You can think of parser generators like Bison and Flex as particularly sophisticated examples of code generation via a program. You write a file in a domain-specific language to describe a grammar, run the Bison program on it, and it generates C, C++, or Java code that can be incorporated into your program.
Another reason to use such code generation is that often what would be a large change in the generated code, might be a small change in the "original source" from which the target code is generated. The example of Bison is particularly relevant here: in some cases it can require only a few minutes to add a new alternative to a grammar rule, or several new grammar rules, and the resulting generated C code from the new Bison grammar could have much larger changes than those a person needed to think about and type.
I have used simple code generation techniques in the late 1990s when doing hardware logic design using VHDL and Verilog, before later versions of the Verilog language were introduced that made these approaches less often useful (so I have heard from colleagues who used those later versions of Verilog, after the year 2000 or so, when I no longer actively did hardware design).

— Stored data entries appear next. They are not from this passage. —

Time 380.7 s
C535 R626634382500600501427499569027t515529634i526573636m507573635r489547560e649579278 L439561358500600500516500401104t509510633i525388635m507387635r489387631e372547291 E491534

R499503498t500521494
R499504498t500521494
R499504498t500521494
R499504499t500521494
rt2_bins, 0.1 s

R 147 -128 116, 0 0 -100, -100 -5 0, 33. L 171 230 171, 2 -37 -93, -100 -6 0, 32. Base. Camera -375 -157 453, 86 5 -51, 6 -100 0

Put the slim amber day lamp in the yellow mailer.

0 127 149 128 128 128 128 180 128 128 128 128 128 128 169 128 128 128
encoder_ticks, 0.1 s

I have seen multiple tools that allowed one to embed Perl code in specially formatted comments into Verilog source files, that were a kind of templating language. The idea was you ran a preprocessor program, written in Perl, on the mingled Perl/Verilog source code, and it executed Perl code in those specially formatted comments, and the output was a Verilog program. I am not aware of an open source tool like this to refer to, but it is straightforward enough, and useful enough, to create such a tool in a commercial hardware design setting, that there were multiple different implementations of such tools developed within different hardware design teams.

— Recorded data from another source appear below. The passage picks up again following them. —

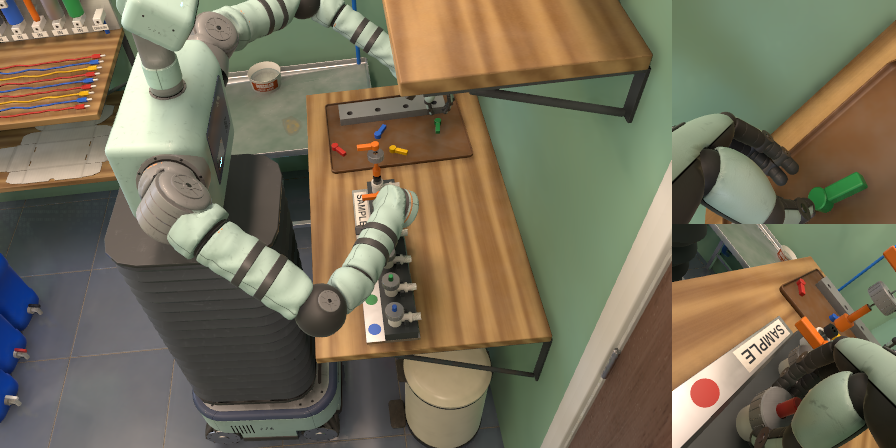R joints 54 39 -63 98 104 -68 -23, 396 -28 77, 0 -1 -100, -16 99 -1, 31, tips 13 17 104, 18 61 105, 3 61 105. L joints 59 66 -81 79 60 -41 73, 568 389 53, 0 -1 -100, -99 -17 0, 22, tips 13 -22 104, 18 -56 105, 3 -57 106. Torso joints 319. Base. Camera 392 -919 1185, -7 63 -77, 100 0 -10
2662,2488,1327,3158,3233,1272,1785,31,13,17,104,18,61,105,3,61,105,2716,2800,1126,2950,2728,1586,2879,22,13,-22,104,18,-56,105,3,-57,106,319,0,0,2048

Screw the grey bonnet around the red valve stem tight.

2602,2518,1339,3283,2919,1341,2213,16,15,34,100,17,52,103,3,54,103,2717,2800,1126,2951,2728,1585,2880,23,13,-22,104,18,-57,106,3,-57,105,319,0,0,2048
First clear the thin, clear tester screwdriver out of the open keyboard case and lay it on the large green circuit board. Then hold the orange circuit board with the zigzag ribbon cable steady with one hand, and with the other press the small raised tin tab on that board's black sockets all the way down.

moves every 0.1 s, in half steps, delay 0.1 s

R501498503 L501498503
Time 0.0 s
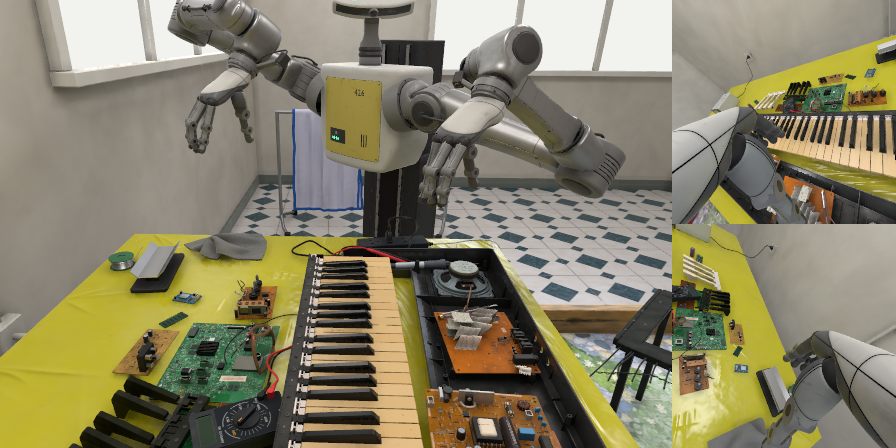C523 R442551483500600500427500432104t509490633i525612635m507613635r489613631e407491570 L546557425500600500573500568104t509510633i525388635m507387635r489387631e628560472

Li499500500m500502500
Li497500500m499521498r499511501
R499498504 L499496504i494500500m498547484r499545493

Common Lisp macros (not to be confused with macros in C or C++ -- Lisp's are significantly more powerful) are an especially interesting example of doing code generation using the same programming language, and even within the same program, as the code being generated. This is made straightforward in Lisp family languages because the language is defined not in terms of characters [1], but in terms of data structures of the language itself, typically lists of symbols, which can be nested. The language provides a large powerful library for manipulating these lists in many ways, which can be used when writing Lisp macros.

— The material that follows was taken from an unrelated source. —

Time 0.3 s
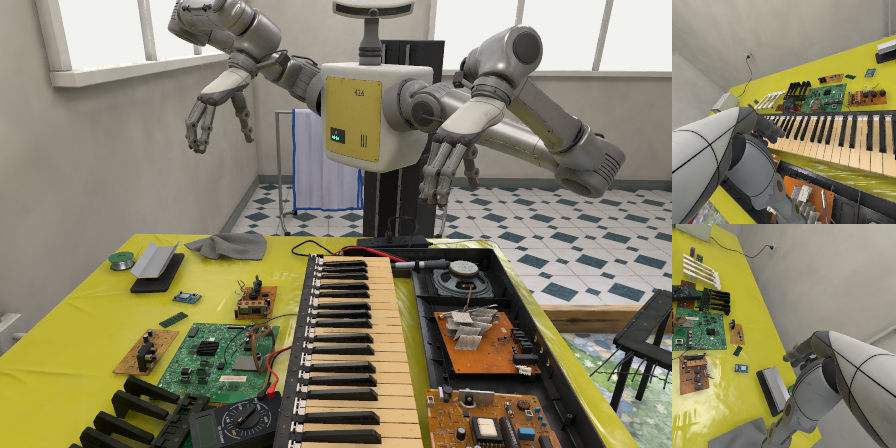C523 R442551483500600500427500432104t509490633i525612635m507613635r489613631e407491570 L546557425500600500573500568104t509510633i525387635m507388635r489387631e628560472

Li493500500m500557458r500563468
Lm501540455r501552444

Common Lisp macros are basically user-written functions that take data structures representing code as input (which can have constructs that the Common Lisp compiler does not know how to compile), and return as output the transformed data structures representing code you want the Common Lisp compiler to actually compile (which should not have anything the Common Lisp compiler does not know how to compile). A wealth of examples is given in Paul Graham's book "On Lisp".
[1] Yes, fine, there is a reader in Lisp, but it is about as simple and straightforward as a lexer in most programming languages, plus handling of nested lists [2]. But once you get past this simple reader, which is the same one for all Lisp programming language constructs, you have Lisp data structures in memory.
[2] OK, getting even more into details here, there are reader macros in Common Lisp, too, which can, roughly speaking, change how the lexer works, too. That way can lie madness for Common Lisp developers, if used unwisely.